The 90-day Launch Planner
How to generate a personalized 90-day FBA launch playbook — budget, keywords, PPC, pricing, and a deterministic cash-flow projection — then track it as a live checklist.
What the Launch Planner builds
The Launch Planner turns four inputs — your product, budget, target price, and sourcing cost — into a complete 90-day playbook for getting an Amazon FBA product from inventory to steady sales. It's structured around four phases, each with weekly tasks: Pre-Launch (weeks 1-2), Launch (weeks 3-4), Optimization (weeks 5-8), and Scale (weeks 9-12).
Alongside the phase-by-phase plan you get a budget allocation, a keyword and PPC strategy, a pricing ramp, review milestones, an inventory plan, and a cash-flow projection. Lumai AI writes the strategy; the headline financial numbers are calculated deterministically from your inputs so the money math isn't a guess.
Generate a plan
- Open Sourcing → Launch Planner.
- Enter your product name and category. The more specific the product, the more relevant the keyword and PPC strategy.
- Enter your total launch budget — everything you're putting in up front: inventory, photography, listing, and launch promotions.
- Enter your target selling price and your sourcing cost per unit.
- Pick your experience level so the plan is pitched at the right depth.
- Generate. The plan opens with an executive summary, a risk read, and the full four-phase playbook.
Where it can, Lumai AI grounds the plan in real data: measured Amazon search volumes shape the keyword strategy, and real category-aware FBA and referral fees feed the financials instead of a flat guess. If a data source isn't available for your product, the plan still generates — grounding improves it, its absence never blocks it.
The numbers: what's measured vs. estimated
This is the part to read carefully. The cash-flow projection, 90-day ROI, and payback period are computed deterministically from your inputs plus a few disclosed assumptions — not invented by AI. The biggest assumption is sales velocity: how many units per day you reach by month three. That's the one genuinely unknowable input, so it's shown openly and you can edit it.
- Measured / deterministic — budget deployed up front, Amazon fees per unit, profit per unit after fees, monthly cash flow, 90-day ROI, and payback period.
- Editable assumptions — your month-3 units-per-day target, the ramp across months 1-2, and PPC as a percentage of revenue.
- AI narrative — success probability, the written strategy, risk factors, and any qualitative commentary. Treat these as a judgment to weigh, not a guarantee.
In the Cash Flow tab you can change the velocity and PPC assumptions and the projection recalculates instantly — no AI call, no quota used. Run it pessimistic and optimistic to see the range, not just the headline.

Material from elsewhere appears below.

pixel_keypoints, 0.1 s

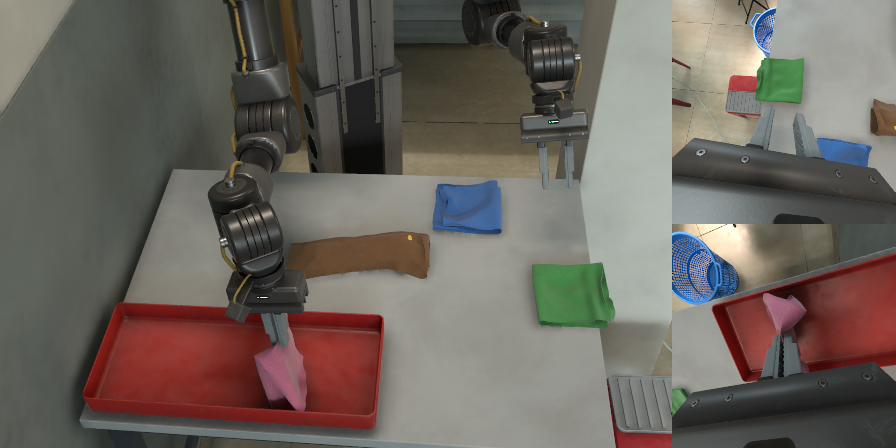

Work the plan as a checklist
Every plan includes a launch checklist tagged by phase and priority. As you complete items, tick them off — your progress is saved against the plan, so you can close the tab and pick up exactly where you left off. The checklist is the operational layer: it's what turns the strategy into a week-by-week to-do list.
Your generated plans are kept in history, so you can revisit a past launch, reuse a structure for a similar product, or compare how two candidates' financials stack up before you commit budget to one.
Where it fits in your sourcing flow
The Launch Planner sits at the end of the sourcing journey. A typical path: validate the product in the Product Validator, find a source in the Supplier Finder to lock in your real sourcing cost, then bring that cost into the Launch Planner so the budget and cash-flow math reflect what you'll actually pay. From there, the Monitoring tools track BSR and Buy Box once the product is live.